It rained for all 18 holes of our round at Nicklaus North, yet as usual the trip to Whistler was impossible to spoil. As soon to be host to many of the alpine events of the 2010 Winter Olympic Games, the small village 2 hours north of Vancouver known for its world class skiing has four unique golf courses only minutes from the gondolas.
To really appreciate Whistler you have to see it for yourself, superlatives simply don’t do it justice. While most people likely conjure images of the area as a winter wonderland, and rightly so, the opportunities to actively experience the outdoors are year-round. With that in mind, it was mid-September when two friends and myself arrived in one of the most incredible settings any recreationalist could imagine, ready to play the course that Jack himself deemed worthy of his name.
The morning was quiet. I had woken early, something I find far more difficult to do for skiing, or going to work, or pretty much anything except golf. For those who don’t play golf, or who don’t play it seriously, it’s not a game known for its adrenaline. But for myself the awaiting challenge inevitably proves too exciting to stay in bed.
A short cab ride from where we had been staying at my friend’s chalet brought us to a welcoming reception at the clubhouse’s front entrance. After a quick bite to eat, three buckets of balls, and a couple of poorly hit wedge shots we stepped up to the first tee.
With the angle of the green favoring a tee shot down the right side, the first hole is an inviting par-four that introduces a typical Nicklaus bunkering style early on. Flanking the right side of the fairway and protecting the left portion of the green the curvilinear, white sand traps are well placed, a trend that continues throughout the course.
The following hole is the first of five par-threes which, as strong visually as demanding, are some of the most memorable holes on the course. From the back set of five tee decks, no. 2 is a pleasing 197-yard shot that flirts with water and offers players a taste of what’s to come.
As the rest of outward nine unfolds across the valley floor, peaks of the Pacific Coast Mountains rise on every side. From no. 12 onward the course works its way north to no. 17, travelling between the River of Golden Dreams to the southern edge of Green Lake. It was somewhere between those two points that my wishes of a sunny fall day, or at least a break in the weather, were lost in muted-grey skies of relentless rain.
As an established course in a market that continues to see new courses opening each year, keeping competitive is essential. As Andrew Smart, Director of Golf at the course, said “more courses do not necessarily mean more golfers”. With that in mind, Nicklaus North continues to thrive by providing friendly, courteous service and a well-groomed layout. Just two of the reasons the course continually places comfortably in Canada’s Top 100 Golf Courses.

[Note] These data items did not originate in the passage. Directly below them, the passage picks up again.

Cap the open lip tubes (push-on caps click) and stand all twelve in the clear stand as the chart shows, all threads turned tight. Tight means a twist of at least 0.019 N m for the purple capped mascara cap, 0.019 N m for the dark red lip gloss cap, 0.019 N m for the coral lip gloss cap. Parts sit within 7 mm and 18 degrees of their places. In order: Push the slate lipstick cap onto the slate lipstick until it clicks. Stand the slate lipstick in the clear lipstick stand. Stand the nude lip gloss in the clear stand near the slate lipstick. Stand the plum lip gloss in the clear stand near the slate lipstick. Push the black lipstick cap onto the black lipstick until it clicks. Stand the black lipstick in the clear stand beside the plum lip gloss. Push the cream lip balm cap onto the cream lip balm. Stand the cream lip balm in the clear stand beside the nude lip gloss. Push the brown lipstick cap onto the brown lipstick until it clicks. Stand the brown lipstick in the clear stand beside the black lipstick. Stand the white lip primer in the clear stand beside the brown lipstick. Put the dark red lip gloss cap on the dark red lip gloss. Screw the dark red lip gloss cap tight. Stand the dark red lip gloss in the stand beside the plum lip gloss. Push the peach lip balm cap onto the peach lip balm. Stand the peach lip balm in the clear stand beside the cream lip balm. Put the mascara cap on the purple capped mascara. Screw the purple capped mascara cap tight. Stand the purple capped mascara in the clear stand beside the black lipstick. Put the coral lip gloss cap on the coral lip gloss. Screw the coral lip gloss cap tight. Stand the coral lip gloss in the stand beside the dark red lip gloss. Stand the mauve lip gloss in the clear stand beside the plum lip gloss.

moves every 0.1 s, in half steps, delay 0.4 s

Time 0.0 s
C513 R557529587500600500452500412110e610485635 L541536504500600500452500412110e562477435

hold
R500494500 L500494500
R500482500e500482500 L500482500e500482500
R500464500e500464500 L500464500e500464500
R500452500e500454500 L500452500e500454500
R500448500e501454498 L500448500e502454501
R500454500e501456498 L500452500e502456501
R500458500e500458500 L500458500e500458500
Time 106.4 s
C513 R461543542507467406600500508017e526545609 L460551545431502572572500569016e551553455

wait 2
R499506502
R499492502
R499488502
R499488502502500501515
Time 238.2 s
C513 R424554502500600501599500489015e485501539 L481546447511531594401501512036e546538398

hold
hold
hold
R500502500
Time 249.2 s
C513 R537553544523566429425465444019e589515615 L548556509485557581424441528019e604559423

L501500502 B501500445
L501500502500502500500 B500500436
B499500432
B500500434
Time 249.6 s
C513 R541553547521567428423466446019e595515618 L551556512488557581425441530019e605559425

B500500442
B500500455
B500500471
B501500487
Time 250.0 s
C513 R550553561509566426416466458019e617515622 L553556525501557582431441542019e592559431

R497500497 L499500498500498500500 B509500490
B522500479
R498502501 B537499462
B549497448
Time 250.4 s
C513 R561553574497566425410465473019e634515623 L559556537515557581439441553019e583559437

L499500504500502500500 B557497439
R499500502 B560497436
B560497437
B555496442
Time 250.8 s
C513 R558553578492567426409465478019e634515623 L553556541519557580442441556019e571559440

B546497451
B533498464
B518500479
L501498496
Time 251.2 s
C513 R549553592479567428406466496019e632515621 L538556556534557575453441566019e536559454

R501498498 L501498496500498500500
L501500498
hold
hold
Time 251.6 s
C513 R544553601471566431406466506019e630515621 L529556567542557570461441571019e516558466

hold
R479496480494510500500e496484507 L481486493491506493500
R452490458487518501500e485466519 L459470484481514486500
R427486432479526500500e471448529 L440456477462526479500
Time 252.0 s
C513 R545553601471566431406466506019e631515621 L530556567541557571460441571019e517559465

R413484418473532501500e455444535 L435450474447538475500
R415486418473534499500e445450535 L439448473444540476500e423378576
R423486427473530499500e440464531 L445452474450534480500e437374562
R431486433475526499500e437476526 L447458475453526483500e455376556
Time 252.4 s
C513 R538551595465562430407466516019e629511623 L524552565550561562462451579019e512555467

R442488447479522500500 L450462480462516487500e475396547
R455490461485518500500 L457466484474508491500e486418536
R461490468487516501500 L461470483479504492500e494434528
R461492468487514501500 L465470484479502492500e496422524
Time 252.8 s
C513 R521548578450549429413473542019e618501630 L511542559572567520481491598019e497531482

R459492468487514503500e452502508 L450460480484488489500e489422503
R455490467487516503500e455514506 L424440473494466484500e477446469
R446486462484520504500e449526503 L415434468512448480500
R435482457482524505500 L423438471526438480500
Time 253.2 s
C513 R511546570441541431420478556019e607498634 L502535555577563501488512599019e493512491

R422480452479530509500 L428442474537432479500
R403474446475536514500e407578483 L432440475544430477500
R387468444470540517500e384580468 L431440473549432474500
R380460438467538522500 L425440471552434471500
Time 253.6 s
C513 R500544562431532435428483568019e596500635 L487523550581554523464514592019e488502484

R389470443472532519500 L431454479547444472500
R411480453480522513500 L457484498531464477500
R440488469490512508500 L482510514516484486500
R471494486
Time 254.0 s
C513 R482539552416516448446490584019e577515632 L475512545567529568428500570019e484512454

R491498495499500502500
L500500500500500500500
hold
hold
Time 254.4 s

Also on the list of awards and accolades, the course received Canada’s Best New Course in 1996, from Golf Digest. Since then it has hosted various high profile events including the World Skins game twice, once in 1997 and then again in 2005, with Jack Nicklaus appropriately competing both times.
However, beyond the awards, the signature architect, and the surreal setting is something more impressive, and to be honest something a bit unexpected. Authenticity. There is a sense of commitment to golf and a genuine care that is taken for the individuals who come to play, even though it might knowingly be only once in their lifetime. It’s an attribute surely to be admired, one that is worth coming back for, and one that unfortunately many resorts seem to lack.
The finishing holes of this 6908-yard, par 71, layout are a pleasure to play, especially no. 17. The 226-yard par-three signature hole is more than just photogenic. Favouring a right to left shot, with Whistler’s biggest lake wrapping around half the green as a hazard, finding the green is no small achievement. After missing par, it was then on to no. 18, a hole with a fairway bunker left and a forced carry on the approach to a green with a multitude of options.
While the mountain peaks a few thousand feet above us were getting an early start to the winter season with six inches of fresh snow, down in the valley the rain had stopped for our final putts. My ambitions of the morning’s challenge might have been lost somewhere on the front nine, but now in the warmth and dryness of the clubhouse, with a beer, two buddies, and a lot of bogies later, Whistler once again proved to be more than worth the trip.